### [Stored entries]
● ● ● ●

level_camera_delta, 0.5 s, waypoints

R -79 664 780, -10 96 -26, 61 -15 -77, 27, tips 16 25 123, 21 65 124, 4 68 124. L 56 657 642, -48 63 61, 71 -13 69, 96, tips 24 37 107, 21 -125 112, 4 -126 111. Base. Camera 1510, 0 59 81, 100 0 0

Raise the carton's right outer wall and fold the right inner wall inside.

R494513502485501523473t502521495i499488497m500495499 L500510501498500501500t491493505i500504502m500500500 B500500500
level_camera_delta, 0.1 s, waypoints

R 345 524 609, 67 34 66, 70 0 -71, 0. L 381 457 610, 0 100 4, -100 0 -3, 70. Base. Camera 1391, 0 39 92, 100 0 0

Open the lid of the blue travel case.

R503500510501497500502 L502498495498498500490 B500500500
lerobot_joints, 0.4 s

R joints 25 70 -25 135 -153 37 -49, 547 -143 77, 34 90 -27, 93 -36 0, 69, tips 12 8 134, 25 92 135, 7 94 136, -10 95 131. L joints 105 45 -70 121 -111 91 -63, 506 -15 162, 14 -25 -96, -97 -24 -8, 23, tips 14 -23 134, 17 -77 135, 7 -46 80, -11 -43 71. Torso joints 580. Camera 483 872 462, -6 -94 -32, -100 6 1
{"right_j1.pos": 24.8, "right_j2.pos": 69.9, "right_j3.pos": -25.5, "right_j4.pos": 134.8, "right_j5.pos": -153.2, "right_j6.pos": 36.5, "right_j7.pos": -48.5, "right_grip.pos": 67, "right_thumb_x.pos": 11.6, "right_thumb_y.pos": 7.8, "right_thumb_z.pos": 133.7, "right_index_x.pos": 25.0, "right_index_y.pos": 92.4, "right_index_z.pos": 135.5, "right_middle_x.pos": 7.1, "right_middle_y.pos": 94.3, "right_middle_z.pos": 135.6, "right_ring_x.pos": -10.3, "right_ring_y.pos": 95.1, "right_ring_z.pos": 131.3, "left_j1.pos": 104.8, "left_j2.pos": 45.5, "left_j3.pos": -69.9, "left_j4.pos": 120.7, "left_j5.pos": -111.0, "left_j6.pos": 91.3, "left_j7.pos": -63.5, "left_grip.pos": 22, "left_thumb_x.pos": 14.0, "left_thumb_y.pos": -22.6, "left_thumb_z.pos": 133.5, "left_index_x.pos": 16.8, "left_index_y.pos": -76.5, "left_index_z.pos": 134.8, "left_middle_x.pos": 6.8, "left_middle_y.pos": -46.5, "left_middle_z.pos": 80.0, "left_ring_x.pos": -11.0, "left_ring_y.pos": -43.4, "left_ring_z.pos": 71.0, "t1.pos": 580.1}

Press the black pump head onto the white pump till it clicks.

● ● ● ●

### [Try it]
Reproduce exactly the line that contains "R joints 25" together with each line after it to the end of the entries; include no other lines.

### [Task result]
R joints 25 70 -25 135 -153 37 -49, 547 -143 77, 34 90 -27, 93 -36 0, 69, tips 12 8 134, 25 92 135, 7 94 136, -10 95 131. L joints 105 45 -70 121 -111 91 -63, 506 -15 162, 14 -25 -96, -97 -24 -8, 23, tips 14 -23 134, 17 -77 135, 7 -46 80, -11 -43 71. Torso joints 580. Camera 483 872 462, -6 -94 -32, -100 6 1
{"right_j1.pos": 24.8, "right_j2.pos": 69.9, "right_j3.pos": -25.5, "right_j4.pos": 134.8, "right_j5.pos": -153.2, "right_j6.pos": 36.5, "right_j7.pos": -48.5, "right_grip.pos": 67, "right_thumb_x.pos": 11.6, "right_thumb_y.pos": 7.8, "right_thumb_z.pos": 133.7, "right_index_x.pos": 25.0, "right_index_y.pos": 92.4, "right_index_z.pos": 135.5, "right_middle_x.pos": 7.1, "right_middle_y.pos": 94.3, "right_middle_z.pos": 135.6, "right_ring_x.pos": -10.3, "right_ring_y.pos": 95.1, "right_ring_z.pos": 131.3, "left_j1.pos": 104.8, "left_j2.pos": 45.5, "left_j3.pos": -69.9, "left_j4.pos": 120.7, "left_j5.pos": -111.0, "left_j6.pos": 91.3, "left_j7.pos": -63.5, "left_grip.pos": 22, "left_thumb_x.pos": 14.0, "left_thumb_y.pos": -22.6, "left_thumb_z.pos": 133.5, "left_index_x.pos": 16.8, "left_index_y.pos": -76.5, "left_index_z.pos": 134.8, "left_middle_x.pos": 6.8, "left_middle_y.pos": -46.5, "left_middle_z.pos": 80.0, "left_ring_x.pos": -11.0, "left_ring_y.pos": -43.4, "left_ring_z.pos": 71.0, "t1.pos": 580.1}

Press the black pump head onto the white pump till it clicks.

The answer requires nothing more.